Fix a rare false negative in perf tests

2024-09-19 16:20:50 +00:00 · 2021-03-02 19:21:30 +03:00 · 2021-03-02 19:21:30 +03:00 · 08148e062f
commit 08148e062f
parent a8f0fd1b26
3 changed files with 33 additions and 10 deletions
--- a/docker/test/performance-comparison/compare.sh
+++ b/docker/test/performance-comparison/compare.sh
@ -358,6 +358,8 @@ mkdir analyze analyze/tmp ||:
 build_log_column_definitions

 # Split the raw test output into files suitable for analysis.
+# To debug calculations only for a particular test, substitute a suitable
+# wildcard here, e.g. `for test_file in modulo-raw.tsv`.
 for test_file in *-raw.tsv
 do
    test_name=$(basename "$test_file" "-raw.tsv")
@ -467,7 +469,13 @@ create view broken_queries as
 create table query_run_metrics_for_stats engine File(
        TSV, -- do not add header -- will parse with grep
        'analyze/query-run-metrics-for-stats.tsv')
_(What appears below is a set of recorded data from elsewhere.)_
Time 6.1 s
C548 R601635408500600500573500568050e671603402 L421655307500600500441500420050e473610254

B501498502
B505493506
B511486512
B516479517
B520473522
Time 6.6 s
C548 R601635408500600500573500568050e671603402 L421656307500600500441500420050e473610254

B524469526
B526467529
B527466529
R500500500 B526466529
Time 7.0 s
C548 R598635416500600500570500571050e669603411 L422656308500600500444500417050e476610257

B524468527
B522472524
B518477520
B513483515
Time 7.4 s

-    as select test, query_index, 0 run, version, metric_values
+    as select test, query_index, 0 run, version,
+        -- For debugging, add a filter for a particular metric like this:
+        -- arrayFilter(m, n -> n = 'client_time', metric_values, metric_names)
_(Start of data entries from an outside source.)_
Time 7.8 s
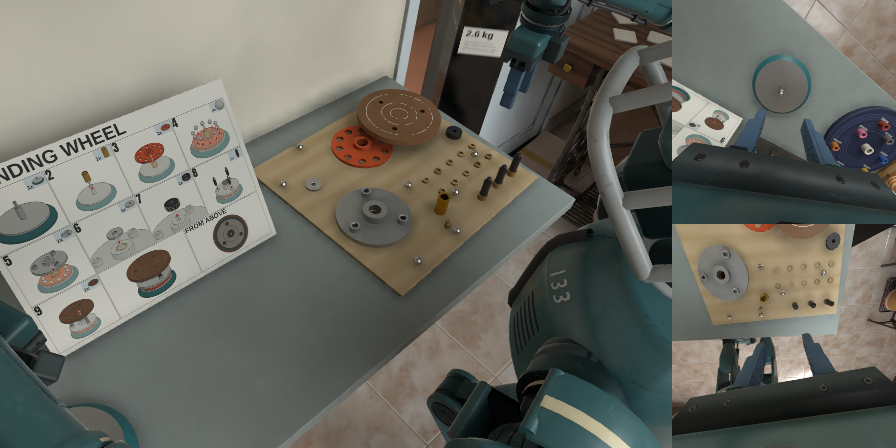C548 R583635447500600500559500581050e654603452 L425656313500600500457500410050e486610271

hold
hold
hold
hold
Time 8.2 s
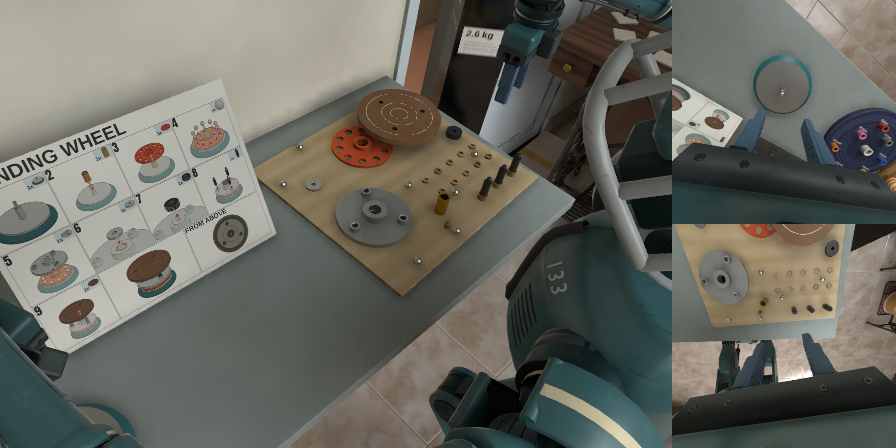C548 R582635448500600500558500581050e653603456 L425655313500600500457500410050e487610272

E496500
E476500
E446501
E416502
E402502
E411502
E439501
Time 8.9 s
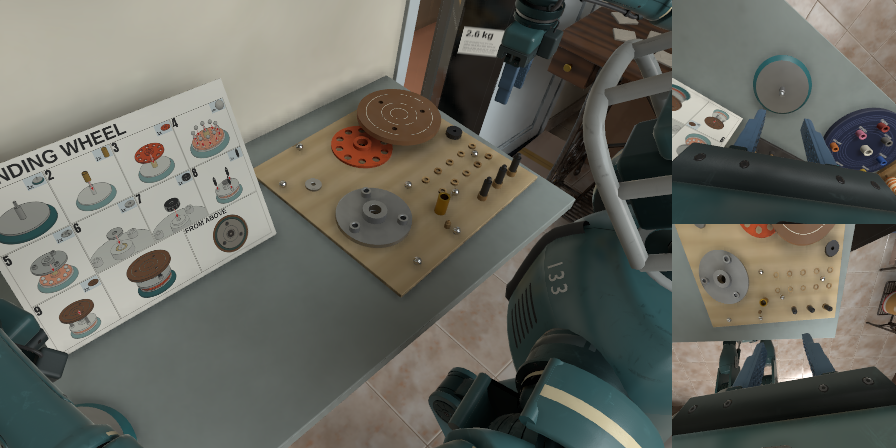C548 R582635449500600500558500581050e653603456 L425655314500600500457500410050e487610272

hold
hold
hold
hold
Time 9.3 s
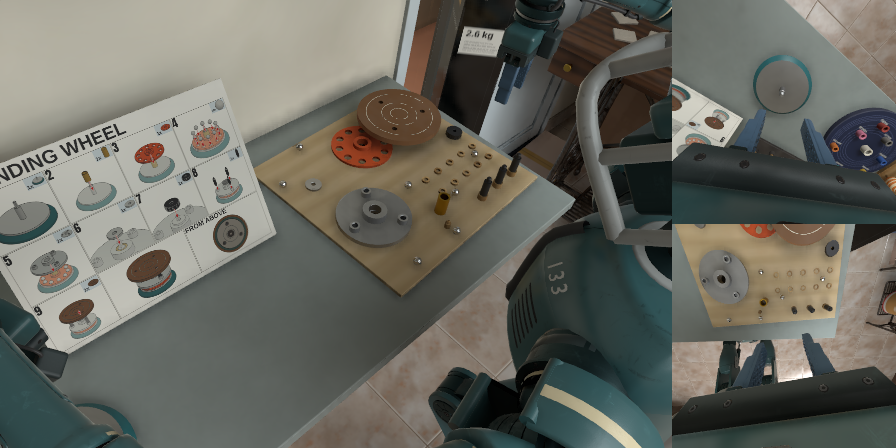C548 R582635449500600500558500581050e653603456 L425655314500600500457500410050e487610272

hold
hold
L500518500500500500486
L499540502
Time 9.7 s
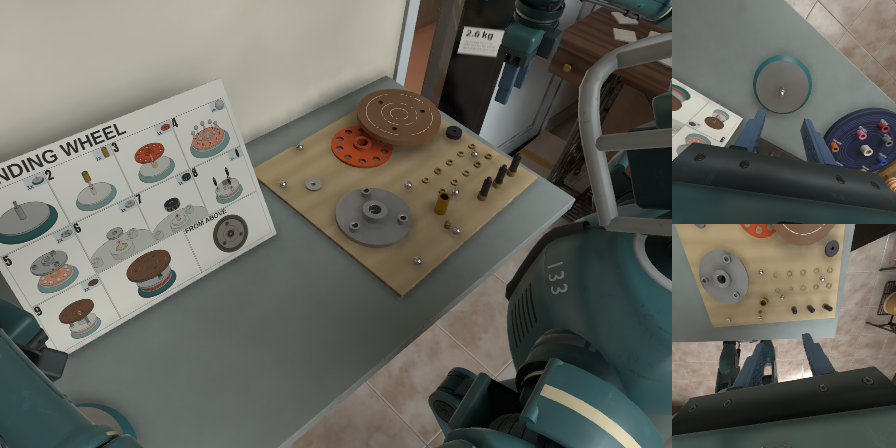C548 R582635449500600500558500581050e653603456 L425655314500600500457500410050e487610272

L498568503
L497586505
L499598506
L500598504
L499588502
+        --     metric_values
+        -- Note that further reporting may break, because the metric names are
+        -- not filtered.
+        metric_values
    from query_run_metric_arrays
    where (test, query_index) not in broken_queries
    order by test, query_index, run, version
@ -585,8 +593,19 @@ create view query_metric_stats as
 -- Main statistics for queries -- query time as reported in query log.
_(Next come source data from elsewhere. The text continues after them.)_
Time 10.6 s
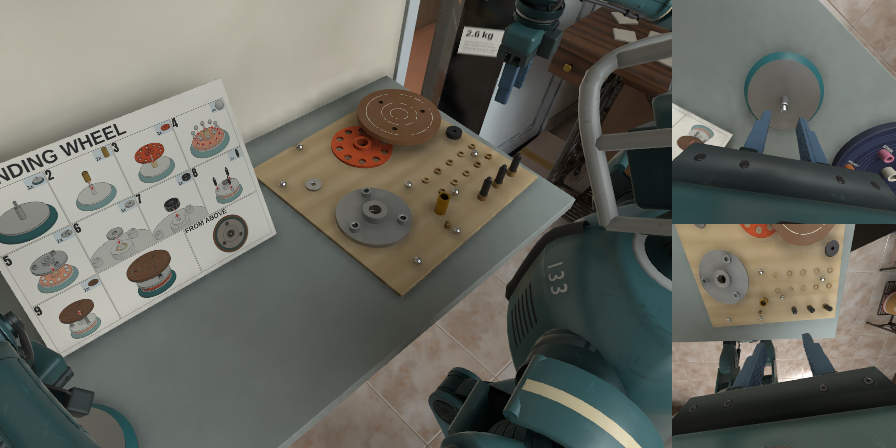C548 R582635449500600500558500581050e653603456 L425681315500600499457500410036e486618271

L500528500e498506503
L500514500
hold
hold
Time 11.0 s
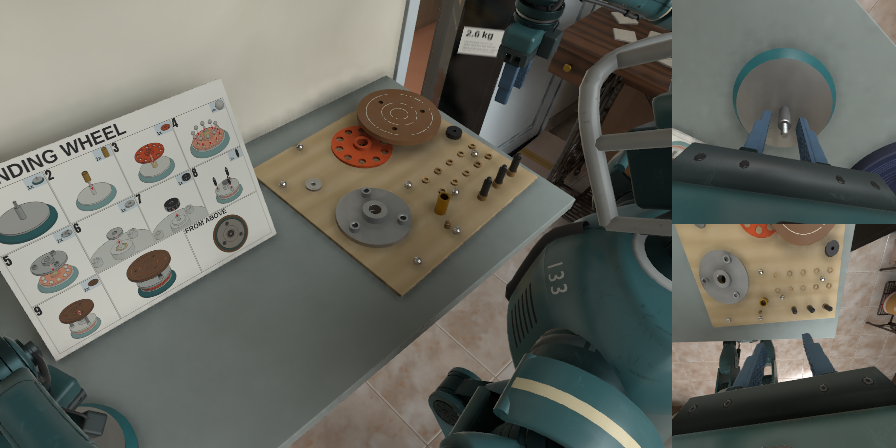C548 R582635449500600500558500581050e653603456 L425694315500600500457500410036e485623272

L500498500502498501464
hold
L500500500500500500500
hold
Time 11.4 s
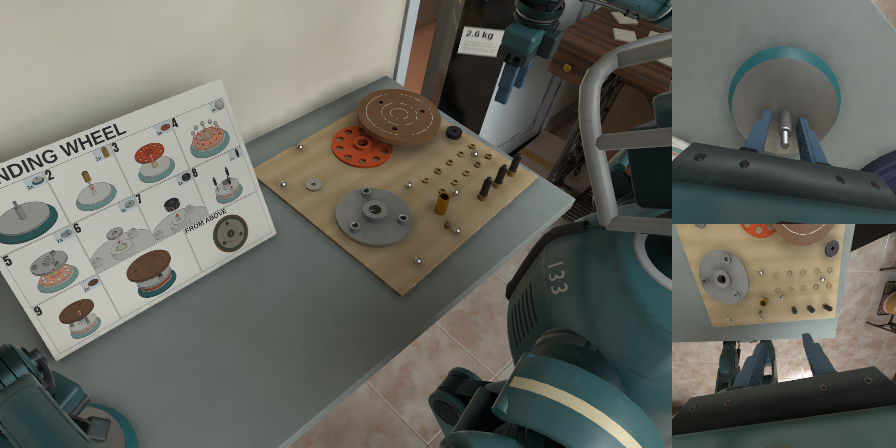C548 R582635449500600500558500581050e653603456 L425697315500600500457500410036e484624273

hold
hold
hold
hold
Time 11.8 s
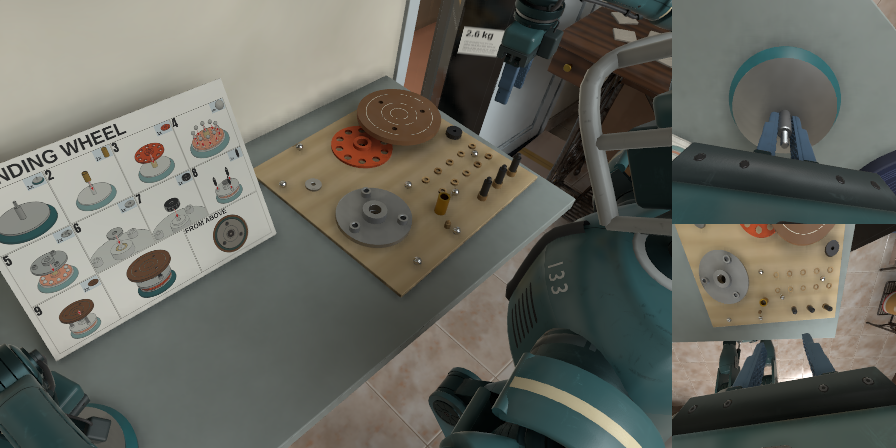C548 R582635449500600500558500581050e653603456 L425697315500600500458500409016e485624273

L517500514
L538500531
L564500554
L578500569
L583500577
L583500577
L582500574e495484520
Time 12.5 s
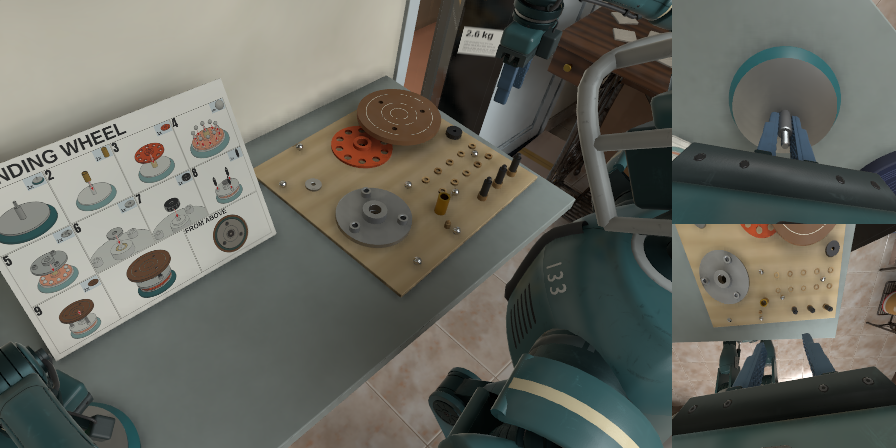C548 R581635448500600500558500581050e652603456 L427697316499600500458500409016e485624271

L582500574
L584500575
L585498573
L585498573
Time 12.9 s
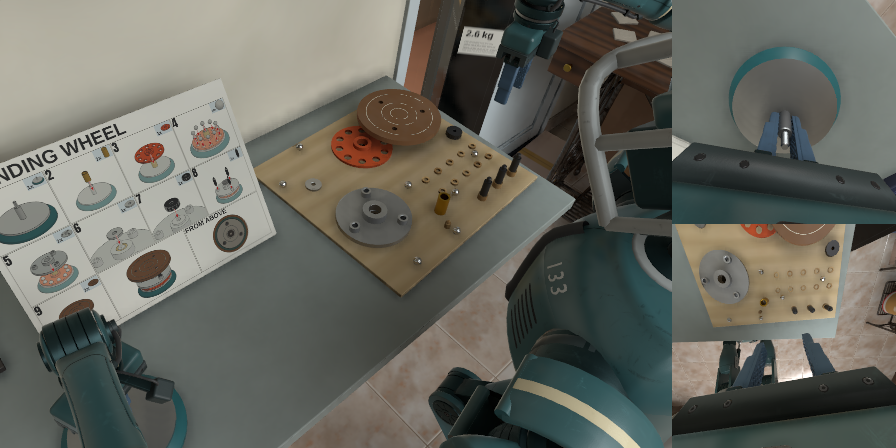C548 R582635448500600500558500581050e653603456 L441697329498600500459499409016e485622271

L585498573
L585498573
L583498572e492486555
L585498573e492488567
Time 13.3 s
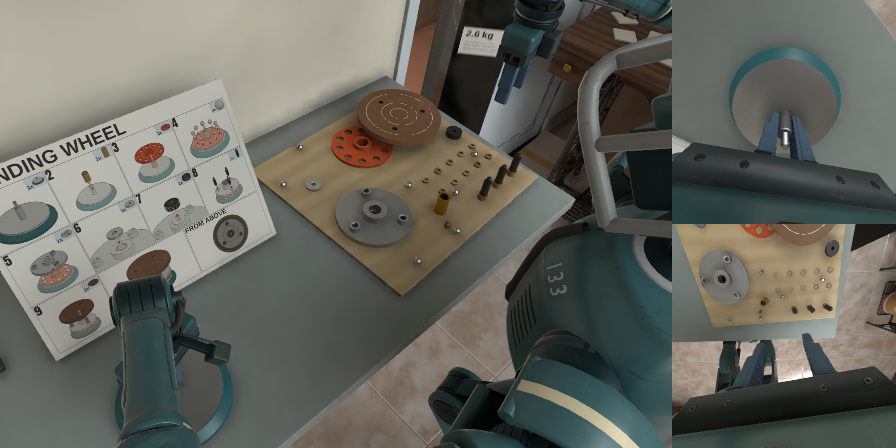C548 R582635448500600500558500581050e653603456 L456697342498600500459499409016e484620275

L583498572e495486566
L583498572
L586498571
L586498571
 create table queries engine File(TSVWithNamesAndTypes, 'report/queries.tsv')
    as select
-        abs(diff) > report_threshold        and abs(diff) > stat_threshold as changed_fail,
-        abs(diff) > report_threshold - 0.05 and abs(diff) > stat_threshold as changed_show,
+        -- It is important to have a non-strict inequality with stat_threshold
+        -- here. The randomization distribution is actually discrete, and when
+        -- the number of runs is small, the quantile we need (e.g. 0.99) turns
+        -- out to be the maximum value of the distribution. We can also hit this
+        -- maximum possible value with our test run, and this obviously means
+        -- that we have observed the difference to the best precision possible
+        -- for the given number of runs. If we use a strict equality here, we
+        -- will miss such cases. This happened in the wild and lead to some
+        -- uncaught regressions, because for the default 7 runs we do for PRs,
+        -- the randomization distribution has only 16 values, so the max quantile
+        -- is actually 0.9375.
+        abs(diff) > report_threshold        and abs(diff) >= stat_threshold as changed_fail,
+        abs(diff) > report_threshold - 0.05 and abs(diff) >= stat_threshold as changed_show,

        not changed_fail and stat_threshold > report_threshold + 0.10 as unstable_fail,
        not changed_show and stat_threshold > report_threshold - 0.05 as unstable_show,
--- a/docker/test/performance-comparison/eqmed.sql
+++ b/docker/test/performance-comparison/eqmed.sql
@ -1,4 +1,6 @@
-- input is table(test text, query text, run UInt32, version int, metrics Array(float))
+-- The input is table(test text, query text, run UInt32, version UInt8, metrics Array(float)).
+-- Run like this:
+-- clickhouse-local --queries-file eqmed.sql -S 'test text, query text, run UInt32, version UInt8, metrics Array(float)' --file analyze/tmp/modulo_0.tsv
 select
   arrayMap(x -> floor(x, 4), original_medians_array.medians_by_version[1] as l) l_rounded,
   arrayMap(x -> floor(x, 4), original_medians_array.medians_by_version[2] as r) r_rounded,
@ -8,14 +10,19 @@ select
 from
   (
      -- quantiles of randomization distributions
+      -- note that for small number of runs, the exact quantile might not make
+      -- sense, because the last possible value of randomization distribution
+      -- might take a larger percentage of distirbution (i.e. the distribution
+      -- actually has discrete values, and the last step can be large).
      select quantileExactForEach(0.99)(
        arrayMap(x, y -> abs(x - y), metrics_by_label[1], metrics_by_label[2]) as d
      ) threshold
-      ---- uncomment to see what the distribution is really like
-      --, uniqExact(d.1) u
+      ---- Uncomment to see what the distribution is really like. This debug
+      ---- code only works for single (the first) metric.
+      --, uniqExact(d[1]) u
      --, arraySort(x->x.1,
      --      arrayZip(
-      --          (sumMap([d.1], [1]) as f).1,
+      --          (sumMap([d[1]], [1]) as f).1,
      --          f.2)) full_histogram
      from
         (
--- a/tests/performance/modulo.xml
+++ b/tests/performance/modulo.xml
@ -1,7 +1,4 @@
 <test>
-
-
-
    <query>SELECT number % 128 FROM numbers(300000000) FORMAT Null</query>
    <query>SELECT number % 255 FROM numbers(300000000) FORMAT Null</query>
    <query>SELECT number % 256 FROM numbers(300000000) FORMAT Null</query>